Desde que era una niña vivió la violencia policial. “Yo no tuve que leer libros para saber cosas que han pasado, no nace desde la academia, me tocó vivir la injusticia y eso también me da fuerza para levantar esta candidatura, no quiero que los niños sigan viviendo tanta represión”.

- ¿Qué significa para usted ser mujer mapuche?

Creo que tiene que ver con el sentido de identidad, de pertenecer a un pueblo o nación originaria, que ha sido invadido, arrasado, masacrado, pero que sigue vivo, sigue existiendo y aquí estamos, recuperando, revitalizando, reconstruyendo a pesar de todas las trabas, discriminaciones, injusticias y desigualdades.

"Nos toca como mujeres mapuche asumir un rol importante para superar la triple discriminación".

Hoy nos toca como mujeres mapuche asumir un rol importante para superar la triple discriminación. Primero, aquella transversal por el hecho de ser mujeres frente a un sistema histórico opresor occidental pero que ha calado hondo a todas las culturas ancestrales de manera estructural. También, porque nuestro pueblo ha vivido el empobrecimiento generado por el Estado y el proceso colonial con los despojos, la usura, la reducción y el desplazamiento. Es decir, nos toca superar las adversidades desde la pobreza. Finalmente, por el hecho de ser mapuche nos toca enfrentar numerosos prejuicios, estereotipos, negaciones e invisibilización. 

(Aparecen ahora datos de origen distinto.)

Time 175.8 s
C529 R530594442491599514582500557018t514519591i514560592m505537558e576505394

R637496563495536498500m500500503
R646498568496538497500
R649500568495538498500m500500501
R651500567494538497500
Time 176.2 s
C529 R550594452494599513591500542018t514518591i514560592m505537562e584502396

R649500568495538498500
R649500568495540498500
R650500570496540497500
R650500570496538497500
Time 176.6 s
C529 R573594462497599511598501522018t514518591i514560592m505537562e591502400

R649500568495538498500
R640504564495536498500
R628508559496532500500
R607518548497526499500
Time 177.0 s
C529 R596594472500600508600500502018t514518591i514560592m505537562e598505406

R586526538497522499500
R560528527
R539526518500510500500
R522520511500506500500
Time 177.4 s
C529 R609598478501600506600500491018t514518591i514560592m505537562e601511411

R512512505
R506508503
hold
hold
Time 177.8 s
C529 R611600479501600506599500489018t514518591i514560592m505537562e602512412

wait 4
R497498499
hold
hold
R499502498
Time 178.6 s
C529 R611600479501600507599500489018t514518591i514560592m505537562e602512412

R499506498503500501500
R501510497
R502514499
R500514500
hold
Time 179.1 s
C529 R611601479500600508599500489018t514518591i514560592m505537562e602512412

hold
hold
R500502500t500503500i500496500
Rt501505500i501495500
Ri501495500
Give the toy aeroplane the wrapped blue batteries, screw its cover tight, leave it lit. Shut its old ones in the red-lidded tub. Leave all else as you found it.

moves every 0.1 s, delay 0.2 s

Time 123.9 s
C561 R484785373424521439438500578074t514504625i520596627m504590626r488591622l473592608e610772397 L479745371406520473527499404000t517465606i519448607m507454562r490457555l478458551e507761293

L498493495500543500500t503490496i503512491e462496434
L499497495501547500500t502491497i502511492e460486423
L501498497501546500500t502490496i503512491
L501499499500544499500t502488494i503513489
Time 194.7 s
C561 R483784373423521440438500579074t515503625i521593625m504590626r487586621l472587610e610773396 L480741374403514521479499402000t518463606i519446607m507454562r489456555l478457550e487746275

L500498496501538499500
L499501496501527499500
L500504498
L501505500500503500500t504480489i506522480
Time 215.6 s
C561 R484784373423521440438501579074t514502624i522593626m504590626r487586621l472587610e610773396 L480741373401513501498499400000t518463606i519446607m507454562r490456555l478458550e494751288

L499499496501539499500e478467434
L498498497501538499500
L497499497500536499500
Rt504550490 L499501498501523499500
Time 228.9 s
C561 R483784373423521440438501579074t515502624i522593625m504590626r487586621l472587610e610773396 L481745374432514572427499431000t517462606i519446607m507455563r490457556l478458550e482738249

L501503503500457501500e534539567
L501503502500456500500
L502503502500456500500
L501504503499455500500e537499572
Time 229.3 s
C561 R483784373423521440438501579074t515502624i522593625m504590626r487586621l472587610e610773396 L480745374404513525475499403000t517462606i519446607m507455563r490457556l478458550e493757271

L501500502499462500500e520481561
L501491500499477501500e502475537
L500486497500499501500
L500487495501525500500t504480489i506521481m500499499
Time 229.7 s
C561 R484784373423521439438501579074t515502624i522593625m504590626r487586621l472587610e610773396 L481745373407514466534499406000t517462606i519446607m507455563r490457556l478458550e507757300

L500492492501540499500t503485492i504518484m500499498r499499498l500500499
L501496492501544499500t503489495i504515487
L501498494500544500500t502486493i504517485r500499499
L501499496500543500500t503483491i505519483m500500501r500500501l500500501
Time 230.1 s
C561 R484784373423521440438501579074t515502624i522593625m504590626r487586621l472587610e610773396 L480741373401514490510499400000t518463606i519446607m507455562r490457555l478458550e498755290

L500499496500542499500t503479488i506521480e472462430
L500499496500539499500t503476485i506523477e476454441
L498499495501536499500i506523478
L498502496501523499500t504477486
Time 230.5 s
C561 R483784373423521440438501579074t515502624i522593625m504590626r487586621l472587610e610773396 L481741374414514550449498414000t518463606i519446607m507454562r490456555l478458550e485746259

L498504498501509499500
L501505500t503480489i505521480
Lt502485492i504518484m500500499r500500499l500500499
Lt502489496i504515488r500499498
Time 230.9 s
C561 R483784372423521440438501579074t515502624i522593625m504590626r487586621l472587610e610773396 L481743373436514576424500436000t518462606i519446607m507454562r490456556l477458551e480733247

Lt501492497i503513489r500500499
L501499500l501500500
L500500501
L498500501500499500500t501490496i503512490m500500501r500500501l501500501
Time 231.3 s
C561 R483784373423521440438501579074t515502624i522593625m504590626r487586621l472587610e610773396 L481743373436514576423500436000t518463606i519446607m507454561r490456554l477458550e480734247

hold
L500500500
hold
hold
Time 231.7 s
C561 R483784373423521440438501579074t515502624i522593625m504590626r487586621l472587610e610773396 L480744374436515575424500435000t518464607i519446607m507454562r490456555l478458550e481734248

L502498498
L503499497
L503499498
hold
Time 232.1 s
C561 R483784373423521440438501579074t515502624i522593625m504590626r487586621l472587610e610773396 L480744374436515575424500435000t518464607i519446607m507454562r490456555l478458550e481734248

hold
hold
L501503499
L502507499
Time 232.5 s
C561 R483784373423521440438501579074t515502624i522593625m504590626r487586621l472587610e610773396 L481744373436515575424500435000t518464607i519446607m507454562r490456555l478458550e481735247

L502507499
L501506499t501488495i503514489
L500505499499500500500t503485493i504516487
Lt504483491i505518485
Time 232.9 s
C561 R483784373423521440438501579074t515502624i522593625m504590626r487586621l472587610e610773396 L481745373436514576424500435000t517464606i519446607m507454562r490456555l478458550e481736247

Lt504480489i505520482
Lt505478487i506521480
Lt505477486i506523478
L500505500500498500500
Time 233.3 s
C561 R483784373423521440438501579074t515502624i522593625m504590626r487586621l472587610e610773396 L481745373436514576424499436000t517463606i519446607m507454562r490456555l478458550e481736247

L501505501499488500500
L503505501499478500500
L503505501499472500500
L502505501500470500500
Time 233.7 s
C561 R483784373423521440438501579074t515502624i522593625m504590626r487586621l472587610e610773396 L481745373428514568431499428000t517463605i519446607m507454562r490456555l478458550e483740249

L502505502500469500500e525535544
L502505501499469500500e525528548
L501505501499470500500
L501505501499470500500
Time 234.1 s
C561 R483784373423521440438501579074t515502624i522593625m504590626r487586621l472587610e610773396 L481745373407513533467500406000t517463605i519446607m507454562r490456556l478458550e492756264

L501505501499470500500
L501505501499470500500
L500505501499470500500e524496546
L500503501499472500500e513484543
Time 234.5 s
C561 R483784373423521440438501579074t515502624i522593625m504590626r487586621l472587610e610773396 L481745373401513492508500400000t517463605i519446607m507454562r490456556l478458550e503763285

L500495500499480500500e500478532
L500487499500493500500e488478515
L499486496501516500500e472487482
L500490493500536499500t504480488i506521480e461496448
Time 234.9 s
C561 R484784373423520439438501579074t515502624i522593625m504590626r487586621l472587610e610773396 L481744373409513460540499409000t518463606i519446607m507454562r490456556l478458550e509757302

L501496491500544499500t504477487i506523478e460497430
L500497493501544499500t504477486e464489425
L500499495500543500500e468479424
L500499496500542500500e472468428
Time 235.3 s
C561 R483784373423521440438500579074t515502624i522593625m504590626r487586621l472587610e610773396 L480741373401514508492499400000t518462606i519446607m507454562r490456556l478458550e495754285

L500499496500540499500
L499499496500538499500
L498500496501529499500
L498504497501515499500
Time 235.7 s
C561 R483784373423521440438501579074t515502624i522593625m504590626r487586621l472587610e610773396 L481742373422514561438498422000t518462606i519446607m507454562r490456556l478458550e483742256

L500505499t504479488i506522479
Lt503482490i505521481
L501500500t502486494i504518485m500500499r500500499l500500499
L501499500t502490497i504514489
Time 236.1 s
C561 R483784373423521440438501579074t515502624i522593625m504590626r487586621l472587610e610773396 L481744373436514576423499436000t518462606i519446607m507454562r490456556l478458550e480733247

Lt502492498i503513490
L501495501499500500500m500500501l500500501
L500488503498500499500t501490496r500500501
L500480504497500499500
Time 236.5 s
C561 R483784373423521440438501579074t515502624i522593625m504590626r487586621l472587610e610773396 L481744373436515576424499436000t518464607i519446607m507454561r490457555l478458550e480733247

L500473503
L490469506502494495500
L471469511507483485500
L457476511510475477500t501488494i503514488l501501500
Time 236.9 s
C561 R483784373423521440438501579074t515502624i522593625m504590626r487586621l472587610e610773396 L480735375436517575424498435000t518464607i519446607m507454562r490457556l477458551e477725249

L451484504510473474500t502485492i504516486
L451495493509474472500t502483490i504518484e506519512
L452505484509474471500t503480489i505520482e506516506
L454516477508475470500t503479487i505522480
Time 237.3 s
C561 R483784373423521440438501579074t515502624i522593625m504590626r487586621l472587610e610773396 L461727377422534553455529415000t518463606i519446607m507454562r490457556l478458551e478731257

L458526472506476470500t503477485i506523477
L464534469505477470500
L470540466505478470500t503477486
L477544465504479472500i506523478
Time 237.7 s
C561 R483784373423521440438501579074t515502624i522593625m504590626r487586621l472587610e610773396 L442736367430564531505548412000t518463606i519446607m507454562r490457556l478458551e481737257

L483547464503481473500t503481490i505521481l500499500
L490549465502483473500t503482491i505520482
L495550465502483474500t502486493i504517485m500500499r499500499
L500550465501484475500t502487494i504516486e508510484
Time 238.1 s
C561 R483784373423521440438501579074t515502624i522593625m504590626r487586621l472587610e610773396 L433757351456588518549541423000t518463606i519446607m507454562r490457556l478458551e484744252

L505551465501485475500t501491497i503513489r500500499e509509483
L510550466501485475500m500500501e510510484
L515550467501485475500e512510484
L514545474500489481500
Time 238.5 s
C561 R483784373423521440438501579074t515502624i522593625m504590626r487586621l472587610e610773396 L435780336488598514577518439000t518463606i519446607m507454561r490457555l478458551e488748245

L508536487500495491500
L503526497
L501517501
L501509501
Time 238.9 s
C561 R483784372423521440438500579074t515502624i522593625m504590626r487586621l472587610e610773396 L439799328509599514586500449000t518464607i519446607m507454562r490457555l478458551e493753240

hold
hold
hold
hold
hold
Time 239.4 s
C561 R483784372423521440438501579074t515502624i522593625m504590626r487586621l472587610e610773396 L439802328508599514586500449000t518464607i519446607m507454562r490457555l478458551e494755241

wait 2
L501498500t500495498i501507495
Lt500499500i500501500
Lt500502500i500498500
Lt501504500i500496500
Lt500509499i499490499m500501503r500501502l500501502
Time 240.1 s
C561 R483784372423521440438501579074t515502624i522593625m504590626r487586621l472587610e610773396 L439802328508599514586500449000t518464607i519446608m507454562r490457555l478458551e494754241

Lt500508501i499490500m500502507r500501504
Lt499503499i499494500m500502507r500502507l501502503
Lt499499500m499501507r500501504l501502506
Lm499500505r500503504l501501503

Sin embargo, como mujeres mapuche hoy hemos asumido el desafío de ser parte e incidir en la nueva Constitución política y contribuir en avanzar a nuevas formas de justicia y reparación. A pesar de que muchas veces ha sido difícil poder estar en el ámbito público y político, estamos también en un proceso de reconstrucción y de análisis constante de qué es lo que significa ser mapuche, recurriendo a espacios propios de encuentro que tengan que ver con la naturaleza y nuestra reafirmación. Definirse como mujer mapuche, es decir, soy mujer y soy mapuche inseparablemente, por el sentido de pertenencia que la vio nacer a una y que sigue existiendo, donde hay una historia familiar, comunitaria y colectiva, donde hay una identidad y a pesar de todo, un territorio.

-¿Cómo marcó en su vida la Constitución de 1980?

Es una constitución hecha por un grupo de hombres blancos en dictadura, en que los pueblos no tuvieron ninguna participación. Hecha a su medida y especialmente para sobreproteger la propiedad privada, entregando a unos pocos la propiedad de bienes comunes. Por ejemplo, que el agua sea una mercancía. Tiene que cambiar la forma de administración del país y también de ir actualizando los conceptos, porque antes hablábamos de recursos naturales y hoy hablamos de los elementos de la naturaleza, a los que vemos como sujetos de derecho.

"Antes hablábamos de recursos naturales y hoy hablamos de los elementos de la naturaleza, a los que vemos como sujetos de derecho".

Ver los acaparamientos de agua para latifundios agroindustriales, el descontrol de industrias extractivistas y de los privilegios para algunos grupos de poder político y económico, depredando la naturaleza y pasando a llevar el interés y bienestar colectivo de las poblaciones locales, de las comunidades, todo eso tiene una base principal: la Constitución política. Son realidades que deben cambiar.  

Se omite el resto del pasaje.